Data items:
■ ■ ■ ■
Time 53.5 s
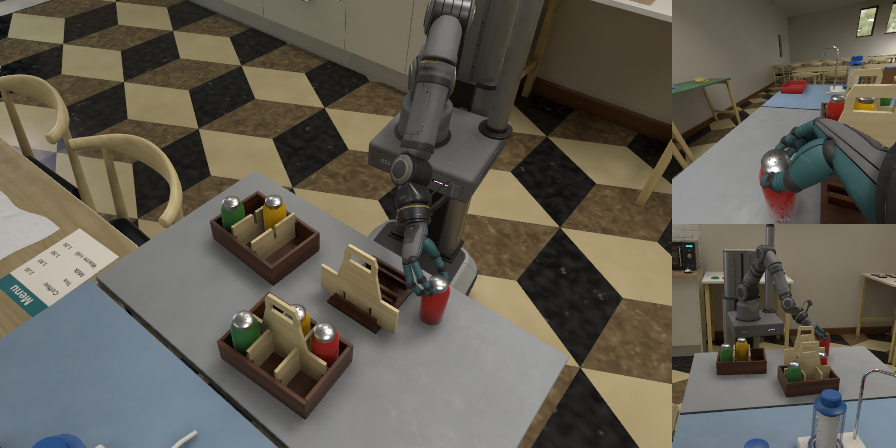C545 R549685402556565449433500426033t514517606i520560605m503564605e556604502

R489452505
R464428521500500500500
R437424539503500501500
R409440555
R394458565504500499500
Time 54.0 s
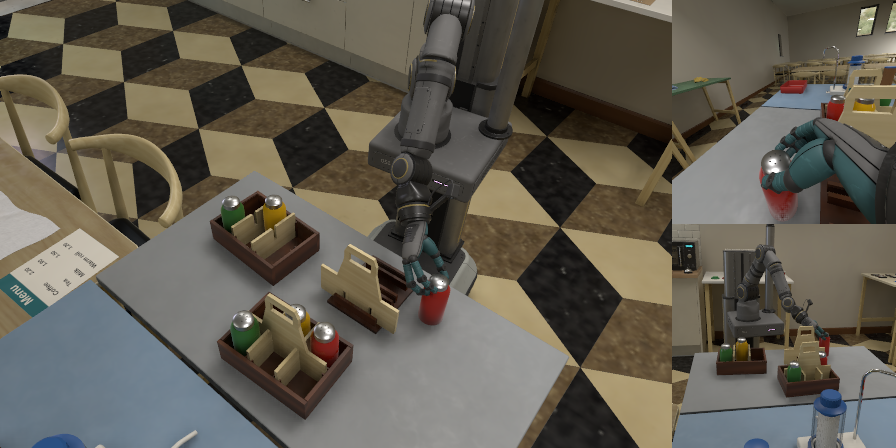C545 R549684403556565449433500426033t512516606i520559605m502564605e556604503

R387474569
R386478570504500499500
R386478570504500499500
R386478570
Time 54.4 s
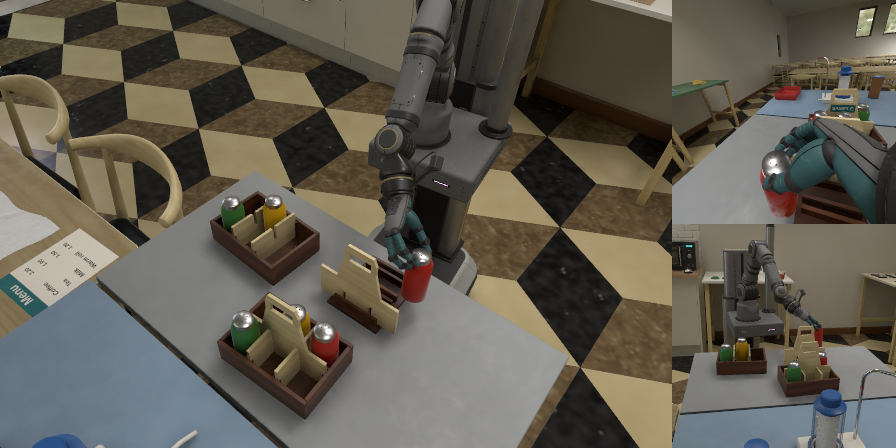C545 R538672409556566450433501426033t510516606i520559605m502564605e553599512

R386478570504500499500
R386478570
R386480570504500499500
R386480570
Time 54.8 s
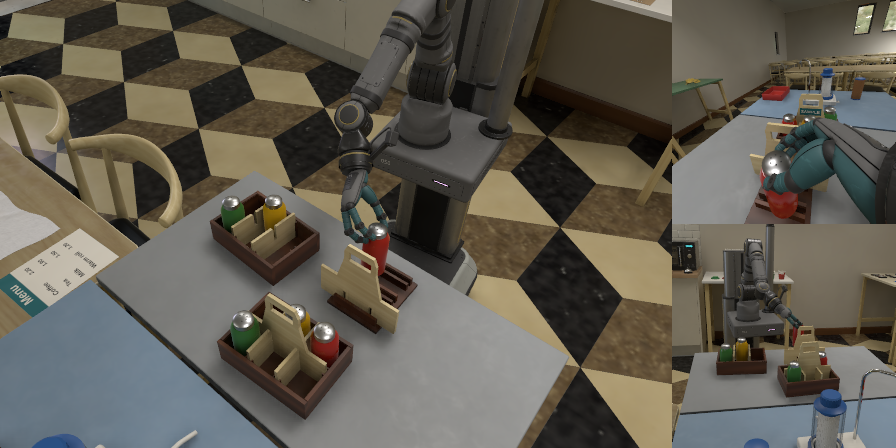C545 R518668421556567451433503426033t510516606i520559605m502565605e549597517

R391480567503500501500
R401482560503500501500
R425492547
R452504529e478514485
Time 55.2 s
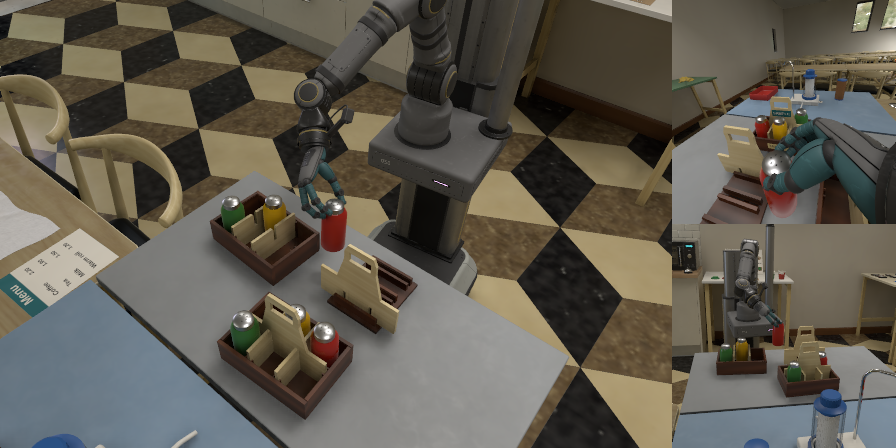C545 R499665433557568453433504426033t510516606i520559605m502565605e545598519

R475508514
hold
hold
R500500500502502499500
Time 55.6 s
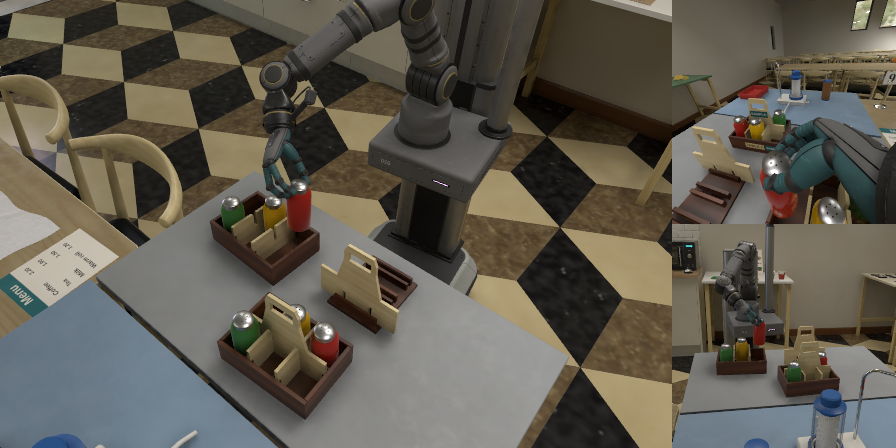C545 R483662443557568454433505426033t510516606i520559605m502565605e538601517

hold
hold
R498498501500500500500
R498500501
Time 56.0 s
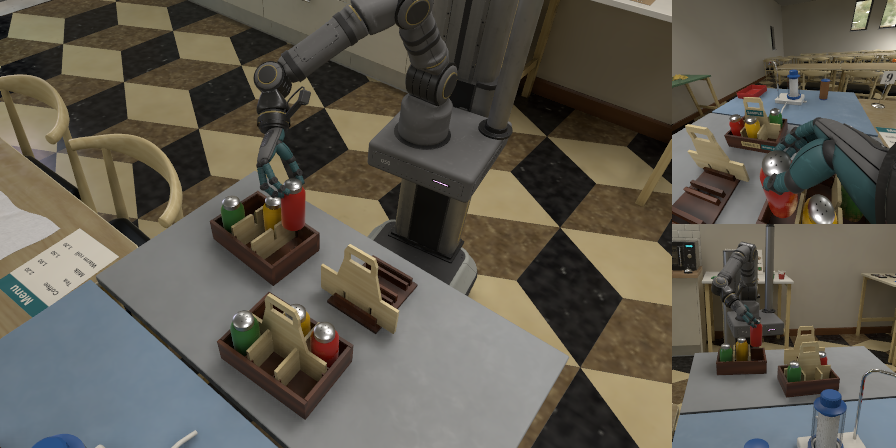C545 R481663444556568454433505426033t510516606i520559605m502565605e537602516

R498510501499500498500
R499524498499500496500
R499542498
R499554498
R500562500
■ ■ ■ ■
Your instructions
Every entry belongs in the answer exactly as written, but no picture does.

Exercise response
Time 53.5 s
C545 R549685402556565449433500426033t514517606i520560605m503564605e556604502

R489452505
R464428521500500500500
R437424539503500501500
R409440555
R394458565504500499500
Time 54.0 s
C545 R549684403556565449433500426033t512516606i520559605m502564605e556604503

R387474569
R386478570504500499500
R386478570504500499500
R386478570
Time 54.4 s
C545 R538672409556566450433501426033t510516606i520559605m502564605e553599512

R386478570504500499500
R386478570
R386480570504500499500
R386480570
Time 54.8 s
C545 R518668421556567451433503426033t510516606i520559605m502565605e549597517

R391480567503500501500
R401482560503500501500
R425492547
R452504529e478514485
Time 55.2 s
C545 R499665433557568453433504426033t510516606i520559605m502565605e545598519

R475508514
hold
hold
R500500500502502499500
Time 55.6 s
C545 R483662443557568454433505426033t510516606i520559605m502565605e538601517

hold
hold
R498498501500500500500
R498500501
Time 56.0 s
C545 R481663444556568454433505426033t510516606i520559605m502565605e537602516

R498510501499500498500
R499524498499500496500
R499542498
R499554498
R500562500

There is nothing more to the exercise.